Weekly Policy Blog: August Prescription Drug Affordability Review Board (PDAB) Meeting
By: Colorado BioScience Association Date: 09/02/2022
On August 26, CBSA and our partners participated in the state Prescription Drug Affordability Review Board (PDAB) meeting, which was open to the public. The PDAB was created in 2021 when the state legislature passed Senate Bill 175. CBSA’s Policy + Advocacy team worked closely with our members and partners to advocate for changes to the bill to mitigate the understood harm having a PDAB in Colorado would have on our state’s life sciences ecosystem.
In accordance with Senate Bill 175, the PDAB holds regular meetings every six weeks, which began on November 12, 2021. In these first regular meetings, the board focuses on developing the rulemaking structure, which will enable them to set upper payment limits (UPLs) on up to 12 drugs.
The August PDAB meeting included a regulatory hearing on some of the rulemakings/regulations, including:
- Proposed Rule Part 1 – General Provisions
- Proposed Rule Part 5 – Reporting Requirements for Use of Savings
- Proposed Rule Part 3 – Affordability Review
The meeting also covered approval to file additional regulations, including upper payment limit for drugs deemed unaffordable by an affordability review.
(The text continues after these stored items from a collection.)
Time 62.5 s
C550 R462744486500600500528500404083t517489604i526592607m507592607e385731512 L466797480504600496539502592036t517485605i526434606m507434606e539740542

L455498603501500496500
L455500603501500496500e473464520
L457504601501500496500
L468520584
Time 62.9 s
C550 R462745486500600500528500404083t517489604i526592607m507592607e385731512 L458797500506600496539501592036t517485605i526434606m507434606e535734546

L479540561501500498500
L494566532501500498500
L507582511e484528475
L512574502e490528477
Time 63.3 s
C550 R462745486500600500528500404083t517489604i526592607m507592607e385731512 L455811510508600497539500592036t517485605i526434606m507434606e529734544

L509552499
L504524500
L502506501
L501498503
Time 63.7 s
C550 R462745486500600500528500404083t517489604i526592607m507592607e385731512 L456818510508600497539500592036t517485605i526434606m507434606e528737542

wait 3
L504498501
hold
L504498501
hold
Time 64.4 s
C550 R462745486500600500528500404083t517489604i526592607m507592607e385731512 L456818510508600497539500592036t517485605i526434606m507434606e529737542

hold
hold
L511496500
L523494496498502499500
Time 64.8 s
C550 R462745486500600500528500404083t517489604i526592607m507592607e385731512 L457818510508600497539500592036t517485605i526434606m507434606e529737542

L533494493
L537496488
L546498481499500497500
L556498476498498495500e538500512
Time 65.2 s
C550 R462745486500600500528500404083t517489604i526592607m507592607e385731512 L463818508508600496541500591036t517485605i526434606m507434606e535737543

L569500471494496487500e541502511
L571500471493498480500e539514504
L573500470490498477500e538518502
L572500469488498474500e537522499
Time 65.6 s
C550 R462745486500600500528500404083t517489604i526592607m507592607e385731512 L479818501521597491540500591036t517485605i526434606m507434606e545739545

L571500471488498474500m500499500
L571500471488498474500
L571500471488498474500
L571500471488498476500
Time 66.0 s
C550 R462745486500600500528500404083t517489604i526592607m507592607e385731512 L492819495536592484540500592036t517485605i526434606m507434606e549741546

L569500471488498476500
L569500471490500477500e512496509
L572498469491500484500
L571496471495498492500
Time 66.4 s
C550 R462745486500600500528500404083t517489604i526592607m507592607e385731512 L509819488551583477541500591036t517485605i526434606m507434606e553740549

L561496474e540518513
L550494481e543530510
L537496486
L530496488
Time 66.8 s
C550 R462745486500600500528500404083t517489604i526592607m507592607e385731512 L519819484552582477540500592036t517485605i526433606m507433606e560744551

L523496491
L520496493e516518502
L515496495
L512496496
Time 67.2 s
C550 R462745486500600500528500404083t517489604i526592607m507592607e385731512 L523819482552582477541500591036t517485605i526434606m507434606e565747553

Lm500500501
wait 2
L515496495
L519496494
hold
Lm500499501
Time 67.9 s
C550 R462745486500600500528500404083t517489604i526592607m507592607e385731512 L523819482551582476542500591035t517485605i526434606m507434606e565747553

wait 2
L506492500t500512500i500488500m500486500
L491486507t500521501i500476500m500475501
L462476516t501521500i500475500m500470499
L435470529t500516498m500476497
Prior to this board meeting, CBSA and BIO jointly submitted written comments. It is important to CBSA that the PDAB understands that CBSA has long been supportive of a more rational and transparent system of rebates – and specifically ensuring that patient cost sharing is based on the net cost of the drug to the payor. However,
- We are concerned that the increasingly complex and opaque rebate dynamics, paired with the market power PBMs now yield, have created an environment in which patients are harmed and competition is stifled. Simply put, patients who take medicines are not benefiting from the significant discounts manufacturers provide to PBMs and the savings from manufacturer assistance programs are not always being passed along to the patient at the pharmacy counter.
- We encourage the board to be clear that it must first identify drugs eligible for an affordability review by assessing drugs in accordance with the statutory criteria.
- Then, the board must select drugs from the list of those that are eligible. We encourage the board to be consistent with the legislative findings related to out-of-pocket costs for Coloradans focus on data that analyzes out-of-pocket dynamics for different patient segments.
- The board’s selection should then seek to understand where patients are potentially not benefiting from the rebate dynamics described above. Therefore, we continue to advocate for lowering patients’ out-of-pocket (OOP) costs.
Comments taken at the meeting were summarized and discussed, and a redlined version of the proposed changes will be released on September 9. At that time, the public will have additional comment opportunities through the end of September in advance of the “second reading” and potential final approval, which will take place at the board’s October 7th meeting.